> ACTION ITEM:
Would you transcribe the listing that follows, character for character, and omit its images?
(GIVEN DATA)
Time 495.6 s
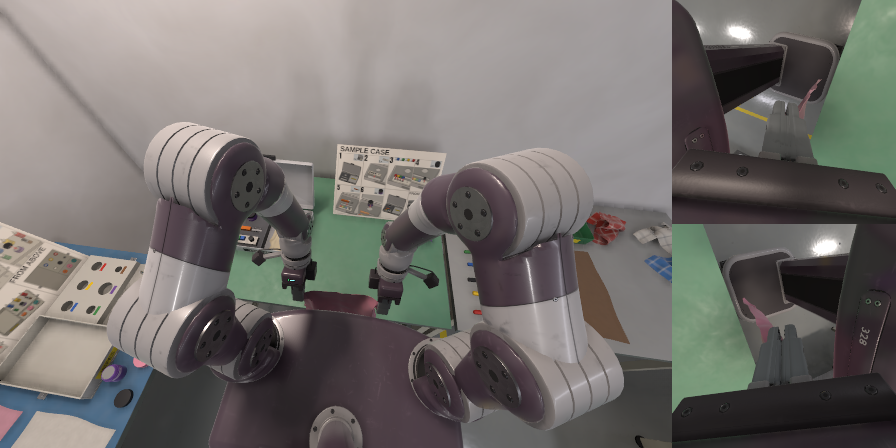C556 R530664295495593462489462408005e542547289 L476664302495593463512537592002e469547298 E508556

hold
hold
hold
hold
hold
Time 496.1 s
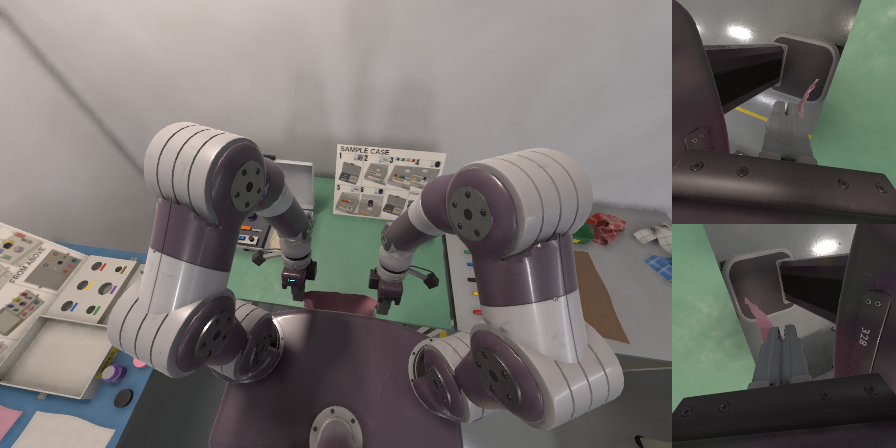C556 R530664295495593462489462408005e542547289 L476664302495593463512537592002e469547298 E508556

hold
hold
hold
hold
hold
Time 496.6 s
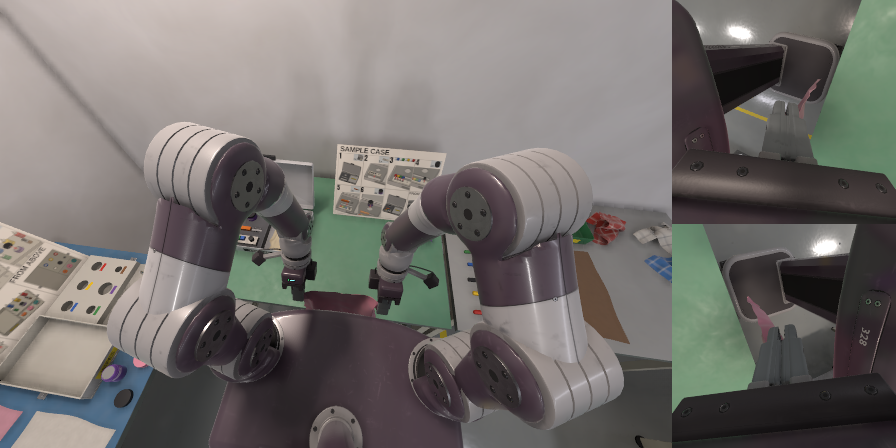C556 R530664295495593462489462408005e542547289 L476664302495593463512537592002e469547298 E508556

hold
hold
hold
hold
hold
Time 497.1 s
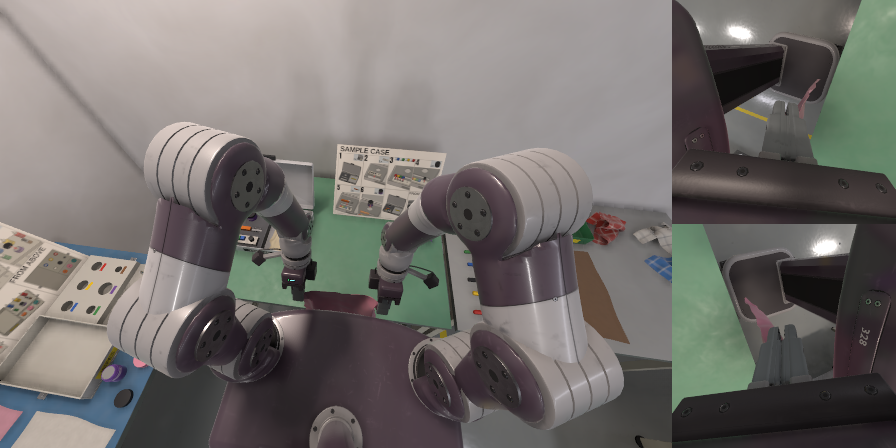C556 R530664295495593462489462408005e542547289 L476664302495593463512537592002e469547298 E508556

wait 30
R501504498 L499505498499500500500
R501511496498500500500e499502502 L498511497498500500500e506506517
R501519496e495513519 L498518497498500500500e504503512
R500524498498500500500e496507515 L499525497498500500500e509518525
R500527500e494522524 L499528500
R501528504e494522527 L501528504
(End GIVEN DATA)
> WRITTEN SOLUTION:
Time 495.6 s
C556 R530664295495593462489462408005e542547289 L476664302495593463512537592002e469547298 E508556

hold
hold
hold
hold
hold
Time 496.1 s
C556 R530664295495593462489462408005e542547289 L476664302495593463512537592002e469547298 E508556

hold
hold
hold
hold
hold
Time 496.6 s
C556 R530664295495593462489462408005e542547289 L476664302495593463512537592002e469547298 E508556

hold
hold
hold
hold
hold
Time 497.1 s
C556 R530664295495593462489462408005e542547289 L476664302495593463512537592002e469547298 E508556

wait 30
R501504498 L499505498499500500500
R501511496498500500500e499502502 L498511497498500500500e506506517
R501519496e495513519 L498518497498500500500e504503512
R500524498498500500500e496507515 L499525497498500500500e509518525
R500527500e494522524 L499528500
R501528504e494522527 L501528504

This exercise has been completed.